En toda la historia reciente de nuestro país, nunca han faltado los libros de texto para el nivel básico, por lo que esta afirmación no tiene sentido en este informe. Es como afirmar que se ha pagado el salario de los maestros y otros servidores públicos. Es parte de las obligaciones esenciales de la administración pública federal. Lo que llamó mi atención fueron las otras dos afirmaciones. Dice el presidente que no han faltado los libros de texto para la educación media superior. ¿A qué libros se refiere el presidente?, En educación media superior, existen diversos subsistemas públicos y no todos reciben libros de texto. En los colegios de bachilleres estatales, los alumnos deben adquirirlos con cargo a sus padres o destinando parte del importe de su beca. Algunos estados como Hidalgo y anteriormente Colima sí entregaron libros de texto gratuitos a los estudiantes de bachillerato, pero son pagados con recursos estatales, no federales.

La segunda afirmación sobre la mejora de los contenidos de los libros de texto es también escalofriante. ¿Cómo se puede mejorar los libros en procesos acelerados e improvisados como el que encabezó Marx Arriaga para rediseñar los textos de Español de tercero y cuarto año?, ¿Cómo se puede mejorar un texto sin tener antes claridad en los perfiles de egreso?, ¿Cómo se puede mejorar un texto si se edita y distribuye sin revisión?

Están terminadas o en proceso de construcción 140 universidades públicas.

Las universidades para el Bienestar “Benito Juárez García” se trata de otro caso en el que primero se construyeron las aulas que definir un proyecto académico, pedagógico y curricular que justificara su pertinencia. La operación de Raquel Sosa, su directora general, ha sido cuestionada por sus exigencias para no reprobar a los estudiantes, eliminar la tesis y otros requisitos de titulación y sobre todo por despedir a psicólogos, pedagogos o comunicólogos por considerarlos “docentes neoliberales” que no tienen cabida en estas escuelas de estudios superiores, mal llamadas Universidades.

Se ha basificado a 400 mil trabajadores de la educación.

El presidente comenta esta cifra sin mayor comentario. Sin mencionar el tipo de trabajadores, el período o las razones por las que se ha realizado esta acción que es contradictoria con aquel primer comunicado de la hoy secretaria de educación en la que pedía se identificara al personal del que se pudiera prescindir para adelgazar la nómina educativa.

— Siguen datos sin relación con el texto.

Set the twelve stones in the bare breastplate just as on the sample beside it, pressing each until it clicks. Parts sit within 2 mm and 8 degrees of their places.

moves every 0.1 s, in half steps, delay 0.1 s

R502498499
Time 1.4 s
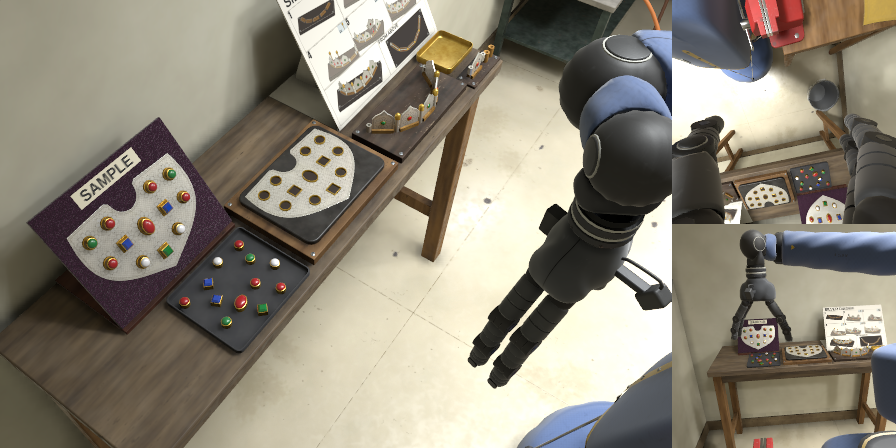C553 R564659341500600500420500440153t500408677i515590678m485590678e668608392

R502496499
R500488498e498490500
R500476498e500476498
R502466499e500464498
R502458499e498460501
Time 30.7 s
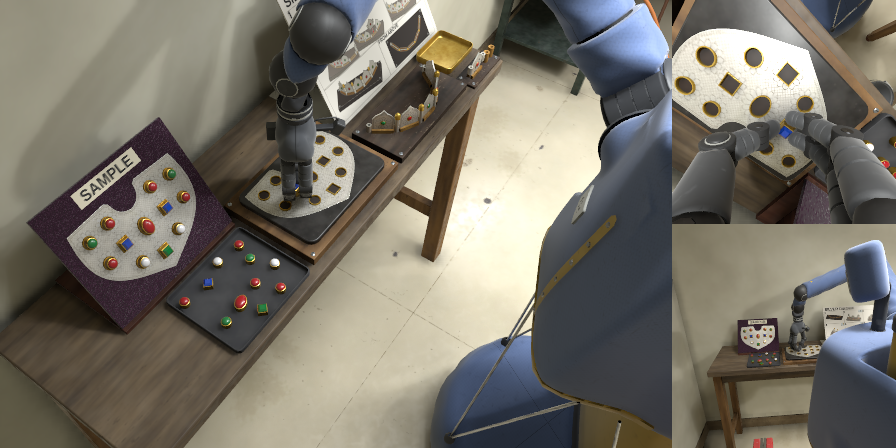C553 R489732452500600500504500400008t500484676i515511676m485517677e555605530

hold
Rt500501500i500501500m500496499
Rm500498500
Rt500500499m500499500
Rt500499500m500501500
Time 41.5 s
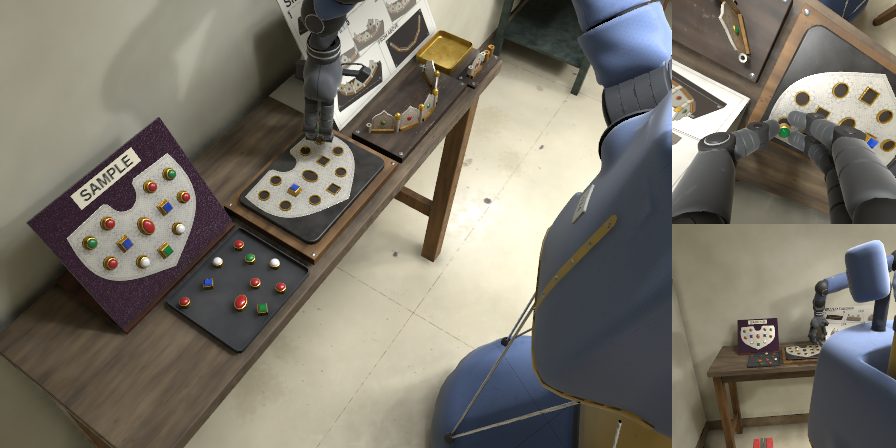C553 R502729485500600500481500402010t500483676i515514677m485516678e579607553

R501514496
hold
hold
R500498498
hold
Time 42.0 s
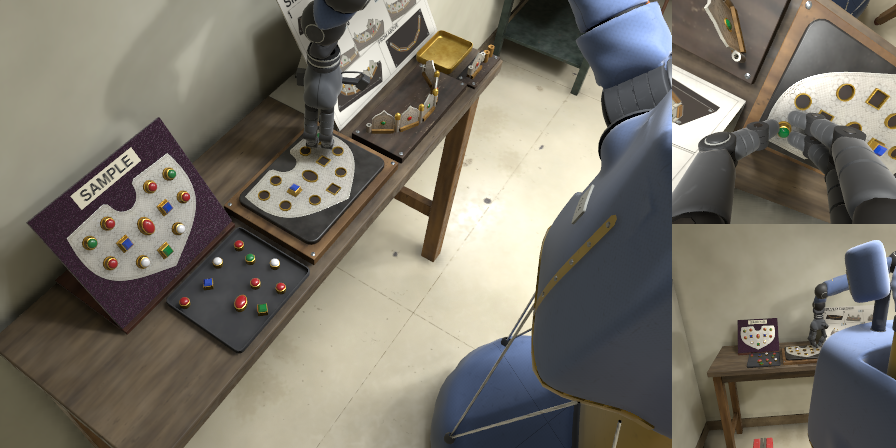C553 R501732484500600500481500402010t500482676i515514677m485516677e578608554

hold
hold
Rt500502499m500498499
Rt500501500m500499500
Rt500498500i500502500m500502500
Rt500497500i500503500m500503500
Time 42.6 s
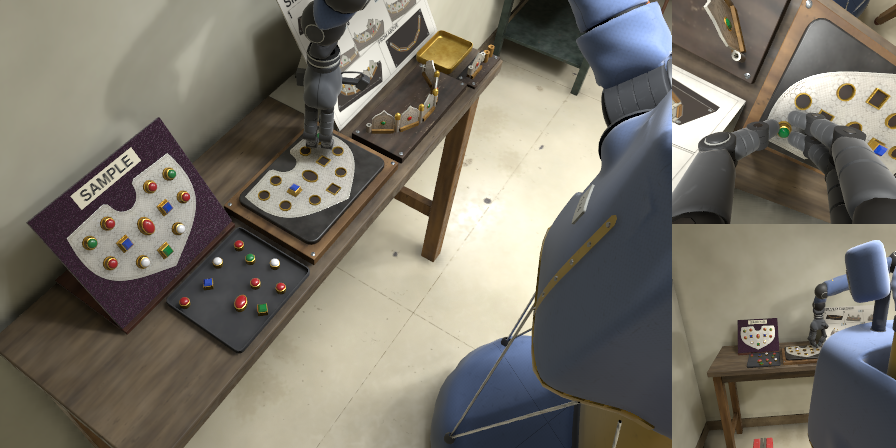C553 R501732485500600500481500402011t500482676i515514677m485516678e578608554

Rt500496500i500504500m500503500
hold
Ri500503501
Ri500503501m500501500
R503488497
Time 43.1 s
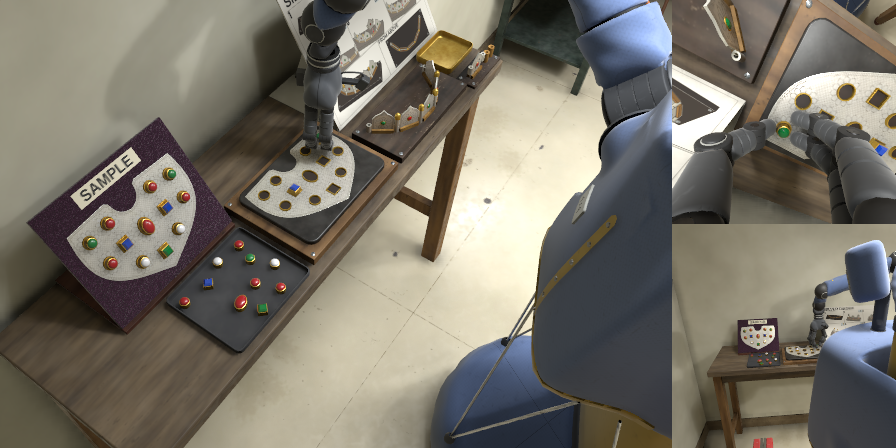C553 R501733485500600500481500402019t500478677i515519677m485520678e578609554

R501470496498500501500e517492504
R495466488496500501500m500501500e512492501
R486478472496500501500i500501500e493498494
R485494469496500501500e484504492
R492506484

Se estableció el sistema de educación por internet, radio y televisión.

Es cierto que, como resultado de la pandemia, el curso escolar 2020-2021 se llevó a cabo casi en su totalidad en modalidad a distancia. En muchos casos apoyados del programa Aprende en Casa II, o de programas radiofónicos o recursos de internet. Pero llamar pomposamente sistema a estos esfuerzos a todas luces valiosos, pero tardíos y descoordinados, es francamente un exceso. Los programas de televisión se empezaron a producir ya iniciado el curso y los profesores conocían el índice de temas, pero no los programas, apenas unos días antes de su transmisión.

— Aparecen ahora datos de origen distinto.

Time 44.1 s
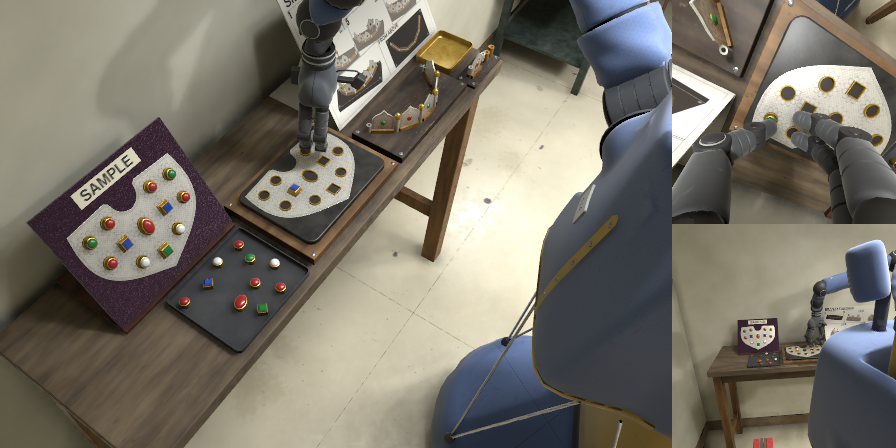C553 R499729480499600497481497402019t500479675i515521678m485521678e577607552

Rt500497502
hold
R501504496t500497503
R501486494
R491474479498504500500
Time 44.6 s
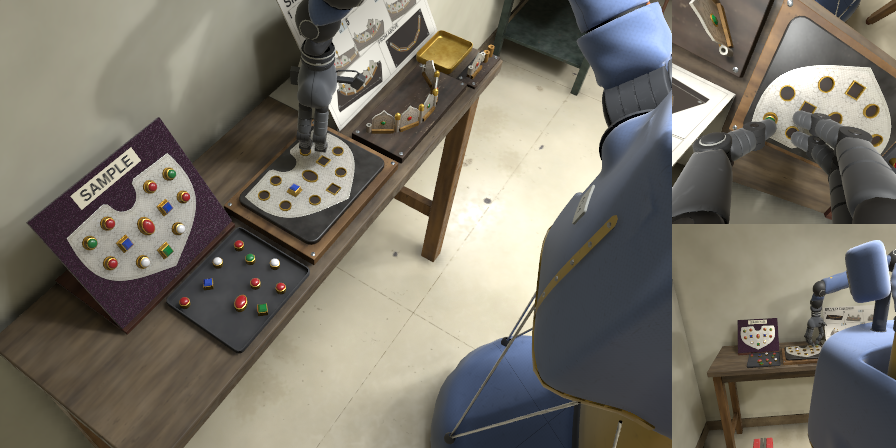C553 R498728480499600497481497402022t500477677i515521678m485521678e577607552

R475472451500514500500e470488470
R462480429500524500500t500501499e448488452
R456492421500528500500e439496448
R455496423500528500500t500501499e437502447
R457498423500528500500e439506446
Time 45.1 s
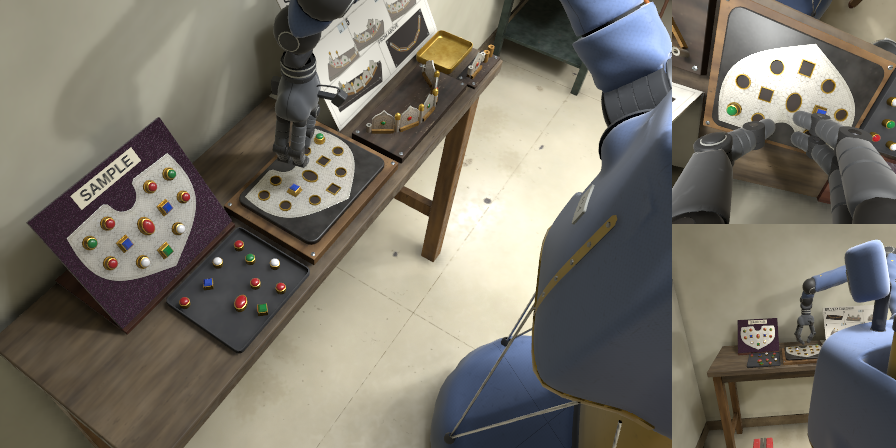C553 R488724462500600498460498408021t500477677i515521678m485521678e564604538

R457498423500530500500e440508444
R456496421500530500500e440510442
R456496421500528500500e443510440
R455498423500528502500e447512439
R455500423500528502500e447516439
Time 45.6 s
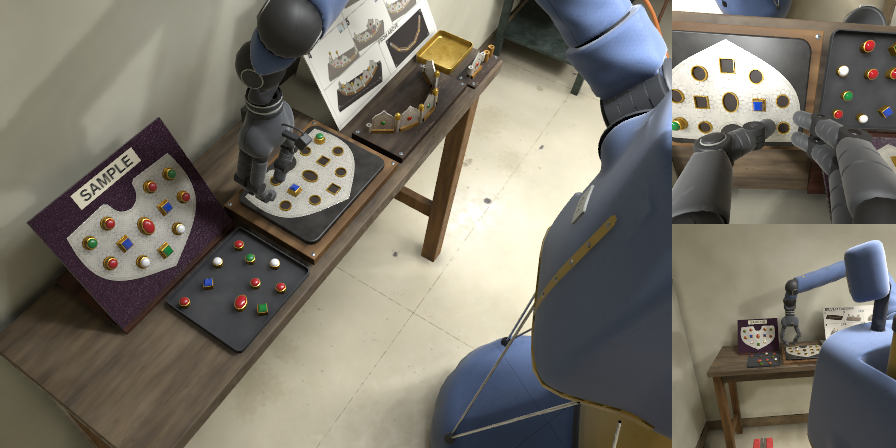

Se están creando escuelas para la formación de deportistas y maestros de educación física.

No cabe duda de que la profesionalización de los docentes de educación física es fundamental, pero afirmar llanamente que se están creando. Así con un gerundio tan impropio como indeterminado me deja sin palabras para poder comentar algo. Quizás era el objetivo, no sólo del párrafo ,sino de la totalidad del mensaje.

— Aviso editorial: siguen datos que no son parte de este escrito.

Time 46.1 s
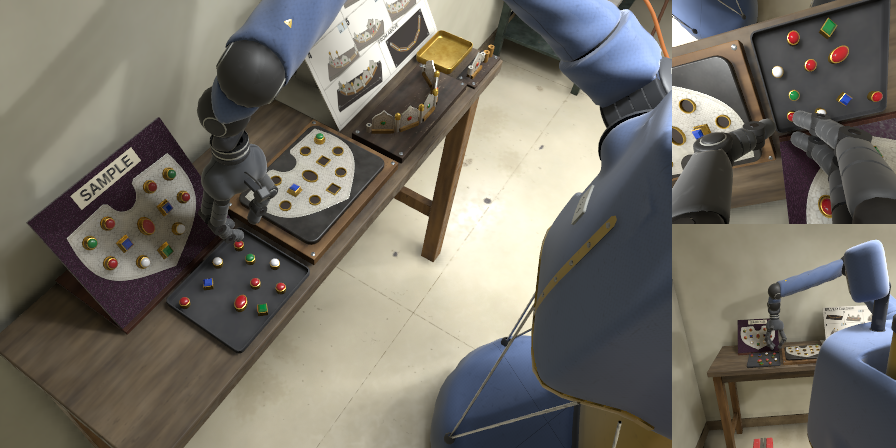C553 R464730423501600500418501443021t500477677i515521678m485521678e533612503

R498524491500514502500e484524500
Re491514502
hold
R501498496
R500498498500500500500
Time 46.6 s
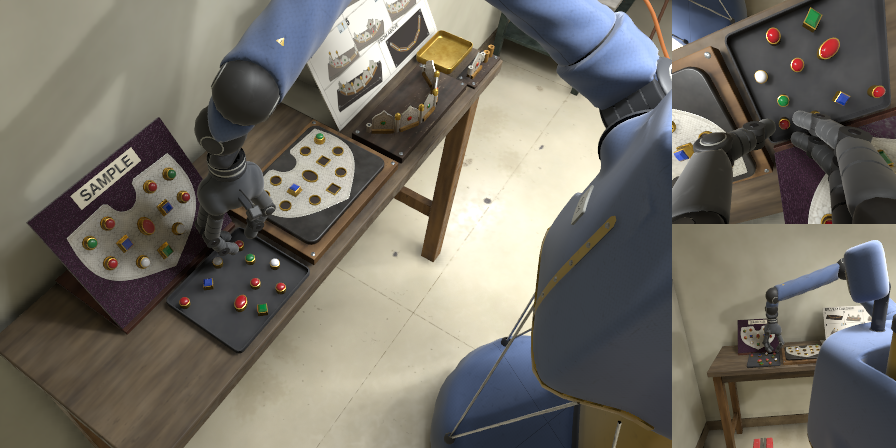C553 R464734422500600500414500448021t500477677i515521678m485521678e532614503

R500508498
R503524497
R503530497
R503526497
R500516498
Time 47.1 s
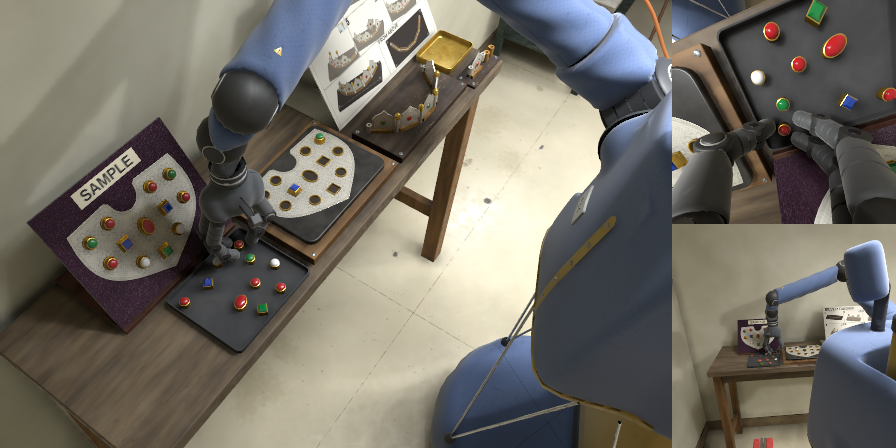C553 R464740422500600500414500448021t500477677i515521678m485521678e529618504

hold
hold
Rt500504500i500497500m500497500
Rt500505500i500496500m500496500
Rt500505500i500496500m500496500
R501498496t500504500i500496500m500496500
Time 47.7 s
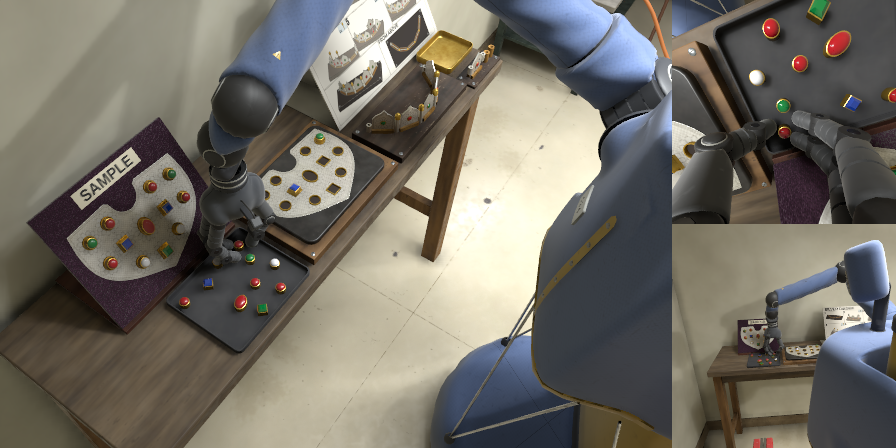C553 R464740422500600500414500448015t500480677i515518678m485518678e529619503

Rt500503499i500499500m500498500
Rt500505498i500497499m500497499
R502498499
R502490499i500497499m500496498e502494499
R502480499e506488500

Hasta ahí las afirmaciones relativas a la educación en el mensaje que supuestamente está dirigido a la nación y no sólo a sus “amigas y amigos” presentes en el recinto y a los que menciona como primeros destinatarios.

Tema de controversia a la que no dedica ni un solo párrafo es al nombramiento de Esteban Moctezuma como embajador en Estados Unidos, dejando claro que esta oficina es para él más importante que la educación nacional. Y dejando como remplazo a la Mtra. Delfina Gómez Álvarez quien durante los meses que lleva en la SEP aparece y desaparece a modo del espacio público cada vez que hay problemas y ahora enfrenta la responsabilidad por una multa impuesta por el INE al partido Morena por retener y entregar ilegalmente a dicho partido recursos de los trabajadores del municipio de Texcoco durante su administración municipal. ¿Se nos dirá ahora acaso que se trató de aportaciones voluntarias al movimiento?